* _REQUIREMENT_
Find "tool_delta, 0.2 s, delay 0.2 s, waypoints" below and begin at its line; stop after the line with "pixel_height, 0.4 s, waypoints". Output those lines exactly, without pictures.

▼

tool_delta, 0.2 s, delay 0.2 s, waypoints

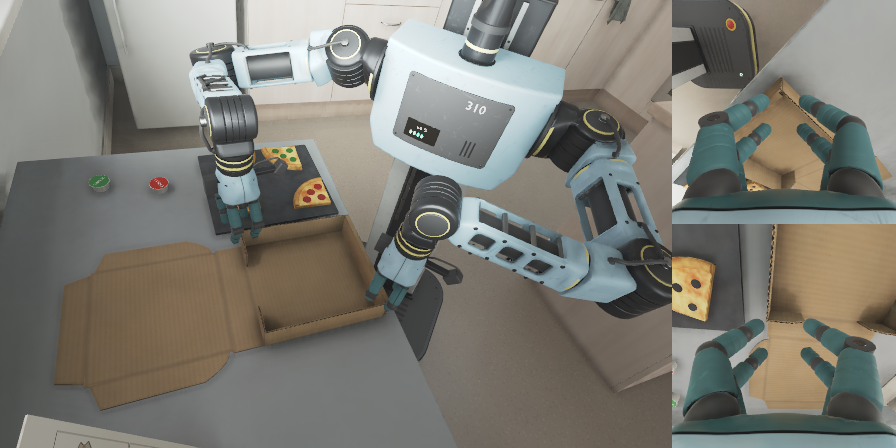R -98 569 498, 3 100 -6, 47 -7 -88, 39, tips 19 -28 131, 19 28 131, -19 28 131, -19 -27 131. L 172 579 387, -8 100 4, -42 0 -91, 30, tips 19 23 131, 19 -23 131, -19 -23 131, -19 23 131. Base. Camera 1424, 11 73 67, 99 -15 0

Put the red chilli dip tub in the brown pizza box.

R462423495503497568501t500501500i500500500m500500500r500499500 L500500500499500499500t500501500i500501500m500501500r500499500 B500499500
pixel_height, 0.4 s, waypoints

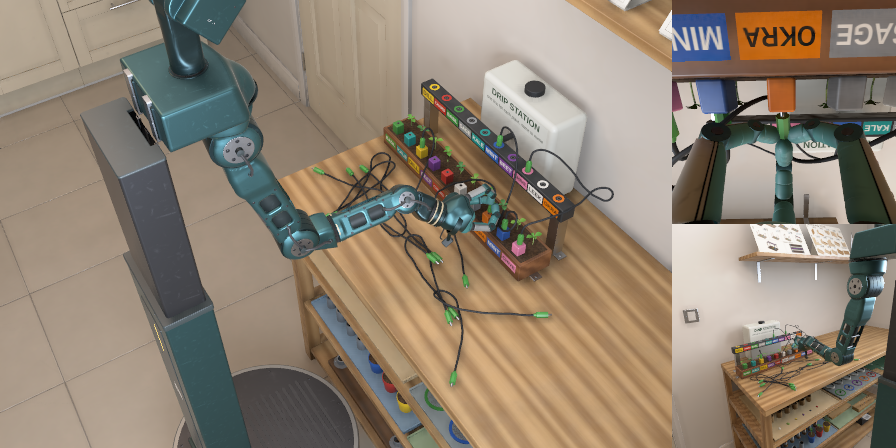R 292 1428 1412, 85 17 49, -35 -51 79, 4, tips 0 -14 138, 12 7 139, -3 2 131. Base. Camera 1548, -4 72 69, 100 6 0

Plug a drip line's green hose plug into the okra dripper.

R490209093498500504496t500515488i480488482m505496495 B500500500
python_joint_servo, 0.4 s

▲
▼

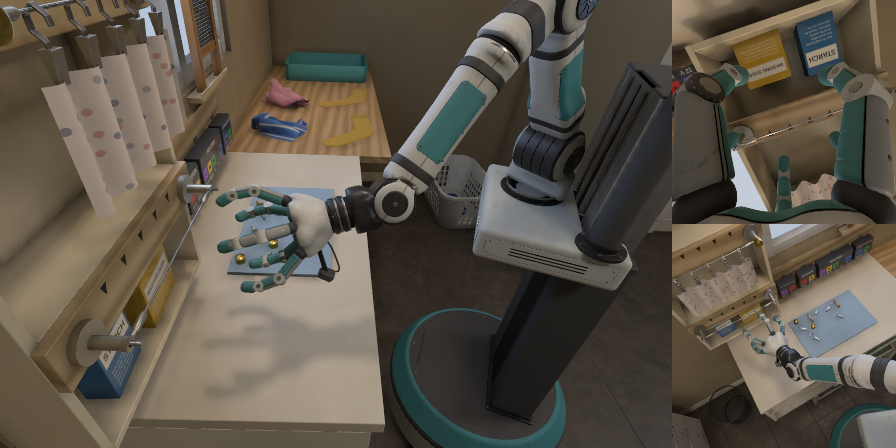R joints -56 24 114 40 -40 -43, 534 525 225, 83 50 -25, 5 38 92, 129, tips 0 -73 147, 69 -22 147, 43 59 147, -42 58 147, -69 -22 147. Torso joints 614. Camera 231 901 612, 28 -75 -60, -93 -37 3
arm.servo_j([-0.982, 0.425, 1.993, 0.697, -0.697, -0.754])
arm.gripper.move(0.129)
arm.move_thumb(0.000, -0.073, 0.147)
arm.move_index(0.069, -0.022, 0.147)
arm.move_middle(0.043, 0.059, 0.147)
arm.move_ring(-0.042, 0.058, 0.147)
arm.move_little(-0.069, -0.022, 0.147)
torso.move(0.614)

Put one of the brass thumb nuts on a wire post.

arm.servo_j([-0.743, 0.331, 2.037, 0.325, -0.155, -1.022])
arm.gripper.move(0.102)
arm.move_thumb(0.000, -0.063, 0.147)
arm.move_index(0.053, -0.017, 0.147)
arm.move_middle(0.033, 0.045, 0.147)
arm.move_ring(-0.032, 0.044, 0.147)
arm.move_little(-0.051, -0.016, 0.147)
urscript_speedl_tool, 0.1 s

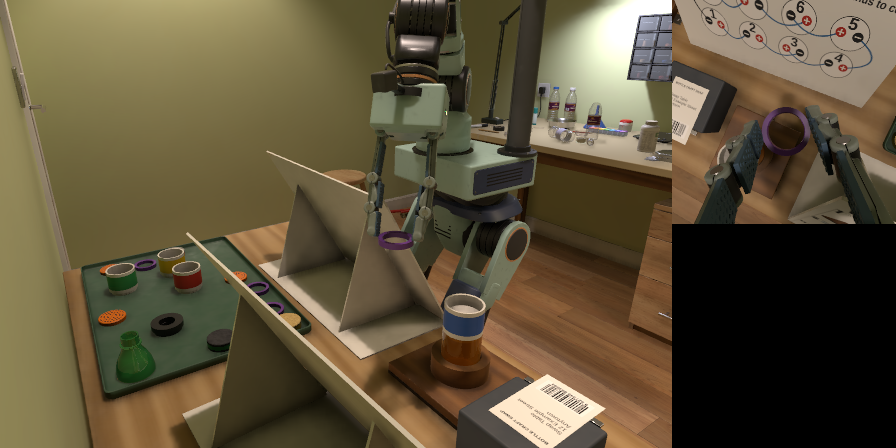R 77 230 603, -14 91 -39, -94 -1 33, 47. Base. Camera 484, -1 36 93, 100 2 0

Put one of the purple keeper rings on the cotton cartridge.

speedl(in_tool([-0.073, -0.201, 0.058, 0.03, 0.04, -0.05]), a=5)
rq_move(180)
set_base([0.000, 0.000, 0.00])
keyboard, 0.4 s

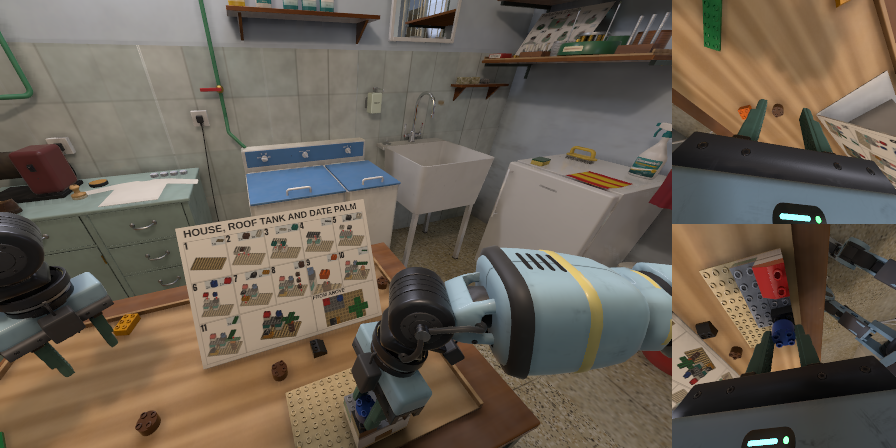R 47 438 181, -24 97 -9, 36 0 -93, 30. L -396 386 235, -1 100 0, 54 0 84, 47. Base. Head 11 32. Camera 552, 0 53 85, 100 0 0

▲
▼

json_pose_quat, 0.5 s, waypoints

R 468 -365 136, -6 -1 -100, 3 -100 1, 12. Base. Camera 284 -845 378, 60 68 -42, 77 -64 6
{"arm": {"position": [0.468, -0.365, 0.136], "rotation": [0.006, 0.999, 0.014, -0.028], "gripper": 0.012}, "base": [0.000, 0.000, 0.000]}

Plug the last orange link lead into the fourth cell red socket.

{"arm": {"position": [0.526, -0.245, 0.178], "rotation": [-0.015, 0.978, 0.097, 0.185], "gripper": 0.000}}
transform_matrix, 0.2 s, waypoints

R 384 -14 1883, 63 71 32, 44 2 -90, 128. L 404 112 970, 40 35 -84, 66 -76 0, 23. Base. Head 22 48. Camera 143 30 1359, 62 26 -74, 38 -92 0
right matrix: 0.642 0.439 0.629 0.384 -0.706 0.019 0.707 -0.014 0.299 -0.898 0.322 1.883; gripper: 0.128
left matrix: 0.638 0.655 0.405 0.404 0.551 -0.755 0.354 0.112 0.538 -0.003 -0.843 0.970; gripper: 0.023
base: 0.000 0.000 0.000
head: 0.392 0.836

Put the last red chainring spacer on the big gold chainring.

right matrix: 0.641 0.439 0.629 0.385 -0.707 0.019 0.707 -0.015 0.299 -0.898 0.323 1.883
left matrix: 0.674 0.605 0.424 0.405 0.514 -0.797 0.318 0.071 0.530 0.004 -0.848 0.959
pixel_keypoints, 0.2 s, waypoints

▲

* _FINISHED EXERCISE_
tool_delta, 0.2 s, delay 0.2 s, waypoints

R -98 569 498, 3 100 -6, 47 -7 -88, 39, tips 19 -28 131, 19 28 131, -19 28 131, -19 -27 131. L 172 579 387, -8 100 4, -42 0 -91, 30, tips 19 23 131, 19 -23 131, -19 -23 131, -19 23 131. Base. Camera 1424, 11 73 67, 99 -15 0

Put the red chilli dip tub in the brown pizza box.

R462423495503497568501t500501500i500500500m500500500r500499500 L500500500499500499500t500501500i500501500m500501500r500499500 B500499500
pixel_height, 0.4 s, waypoints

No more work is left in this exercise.